I would doubt three more of these. Line 155 (Fulk 148) is rather obviously corrupt in the Digby reading that Fulk follows. The first half-line of Lambeth (swā méi of pī́ne þé ne cnā́uð) or of the Egerton versions (swā méi of pī́ne þé nāht nā́t) are both preferable. Line 284 (Fulk 271) omits þō in the second half-line in the other manuscripts, which would let the-e of wīse stand as the first unstressed syllable of the second half of the line (cf. Fulk 2002: 349, and immediately below). And line 285 (Fulk 272) has a deficient second half-line, which makes the status of the-e of helle uncertain; Minkova (2016: 135, n. 29) may also have doubts about this line, since she does not include it in her list of HX forms. Between Fulk’s own qualifications and these concerns, of his seven examples, only line 130 (example 138) seems really secure in having an on-verse genuinely ending in HX.
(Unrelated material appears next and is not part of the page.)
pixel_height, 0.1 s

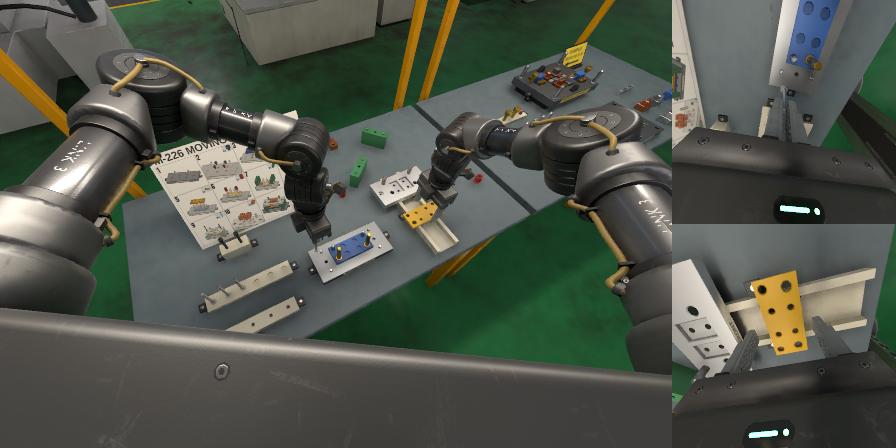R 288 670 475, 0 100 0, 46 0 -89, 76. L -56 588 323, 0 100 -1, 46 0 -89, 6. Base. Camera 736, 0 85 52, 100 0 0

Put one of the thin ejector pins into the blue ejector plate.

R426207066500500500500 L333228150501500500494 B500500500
For a convenient overview of the manuscripts, see Minkova (2016: 128, n. 15), and for a very full discussion, Payne (2018: 4–95).
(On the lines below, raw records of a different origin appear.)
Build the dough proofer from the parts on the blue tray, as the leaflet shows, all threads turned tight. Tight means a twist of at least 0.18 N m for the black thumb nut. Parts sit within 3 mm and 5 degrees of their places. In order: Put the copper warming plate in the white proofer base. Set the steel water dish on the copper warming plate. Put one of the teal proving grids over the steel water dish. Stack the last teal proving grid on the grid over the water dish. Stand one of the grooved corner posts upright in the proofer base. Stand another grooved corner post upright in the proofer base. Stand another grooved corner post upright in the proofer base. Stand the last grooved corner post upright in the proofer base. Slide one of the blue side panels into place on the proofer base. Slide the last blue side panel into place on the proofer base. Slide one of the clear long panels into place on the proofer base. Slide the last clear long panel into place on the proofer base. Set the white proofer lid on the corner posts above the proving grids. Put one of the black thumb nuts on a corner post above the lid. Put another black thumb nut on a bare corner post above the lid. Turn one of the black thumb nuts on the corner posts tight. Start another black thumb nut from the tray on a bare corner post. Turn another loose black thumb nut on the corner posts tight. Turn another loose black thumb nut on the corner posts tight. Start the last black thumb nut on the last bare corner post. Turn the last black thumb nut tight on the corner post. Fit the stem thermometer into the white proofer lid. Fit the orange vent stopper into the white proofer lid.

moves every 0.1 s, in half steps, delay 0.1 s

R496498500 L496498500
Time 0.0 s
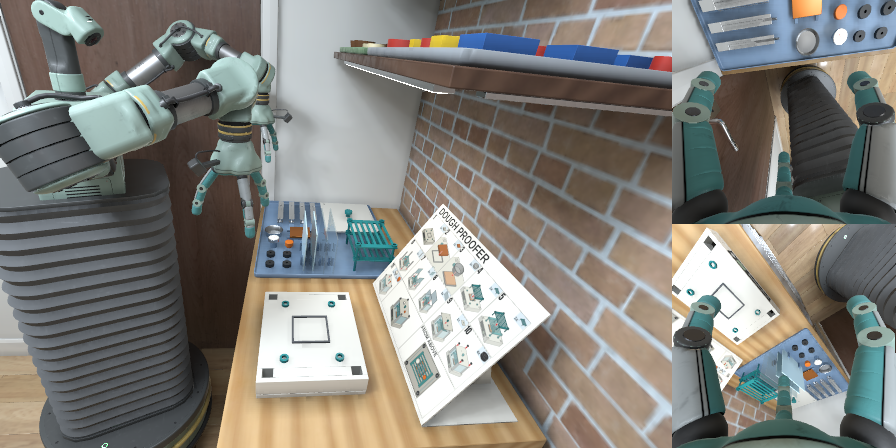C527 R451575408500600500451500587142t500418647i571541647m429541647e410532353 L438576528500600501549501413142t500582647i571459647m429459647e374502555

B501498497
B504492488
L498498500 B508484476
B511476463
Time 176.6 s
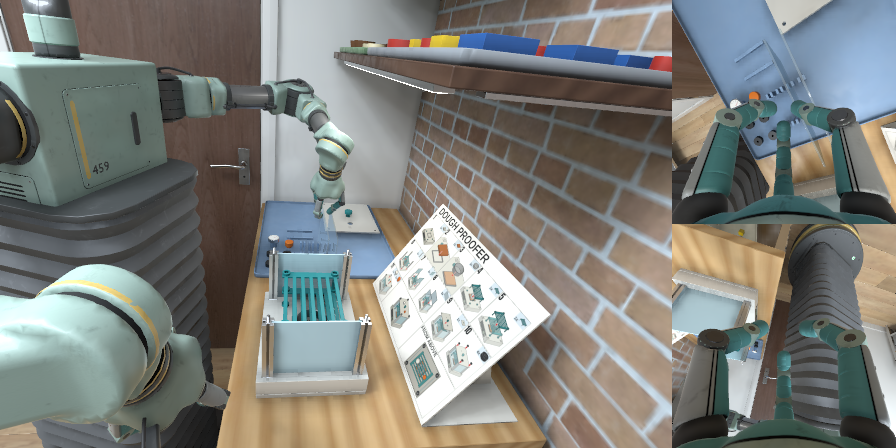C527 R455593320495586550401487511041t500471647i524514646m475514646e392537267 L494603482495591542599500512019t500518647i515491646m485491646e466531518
Similarly 322 (Minkova 309) singeð (Lambeth singð). Other types of linguistic variation include 121 (Minkova 116) workes (Lambeth werch), 148 (Minkova 141) þannes (Lambeth þŏnen), and 361 (Minkova 347) hesne (not in Lambeth; Trinity has, Egerton 2 hes). In all these cases, the shorter form is linguistically very plausibly the original, and in all but 148, the shorter reading has support from more than one of the more conservative manuscripts.
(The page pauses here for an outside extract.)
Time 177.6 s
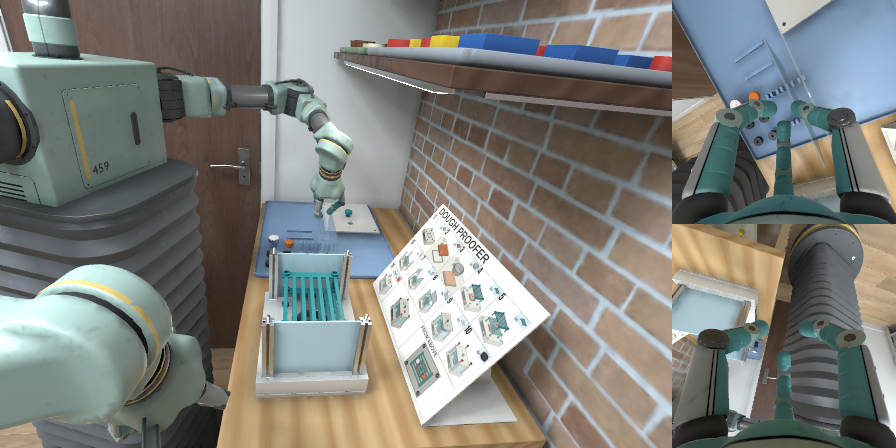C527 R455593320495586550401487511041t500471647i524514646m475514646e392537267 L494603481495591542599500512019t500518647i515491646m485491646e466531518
Forms are cited after Trinity, but significant readings in Lambeth are also noted: 104 write, 109 i·cleped, 110 bi·ȝiete, 118 muchel, 123 i·write, 132 dure, 154 speken, 163 cume, 167 bi·foren, 174 grameð (a class II weak verb, syncope implausible), 183 (þider) cume (Lambeth alone has cume þider, but this is also LX), 189 dure (Lambeth alone has gate, also LX), 206 hete. Nine more examples are ambiguous for the reasons identified by Fulk (2002: 348–349), or because of textual concerns: 129 dure, 138 later, 150 haueð, 162 wele, 175 grame, 185 fare, 195 fader, 198 luue, 201 misduden.
I have by necessity relied on Holt (1878). As I write this, a new edition by Johannesson & Cooper (2022) is expected to appear very soon, and this will undoubtedly become the standard edition of the text.
Orrm’s orthography makes vowel length clear in most cases, and I have not generally modified his forms further. For clarity, however, I do add macrons to the following examples.
I have only specifically checked this feature in the works of the Pearl Poet (Tolkien & Gordon 1968; Anderson 1969; Andrew & Waldron 2007), Alexander A (Magoun 1929), and Wynnere and Wastoure (Trigg 1990). A spot-check of the alliterative Morte Arthure (Hamel 1984) did not turn up any comparable examples, and if my sampling is representative, it may be possible that this and perhaps other poets did maintain a more Orrm-like weight-to-stress principle in key metrical positions. I have not investigated this matter fully. A further point of potential interest is that in the alliterative Alexander B (Magoun 1929), there are a few lines ending in words such as þolie (50, 380, 866, 984), wonye (848), and manie (26, 654; Putter, Jefferson & Stokes 2007: 24–25 consider this to be an ‘unproblematic’ disyllable). I have also not looked into this matter fully, but it may be worth exploring the possibility that this particular work – probably relatively early among the ‘classical’ alliterative poems, and perhaps originally located in the potentially more conservative southwest (Putter, Jefferson & Stokes 2007: 11) – did continue to make use of resolution.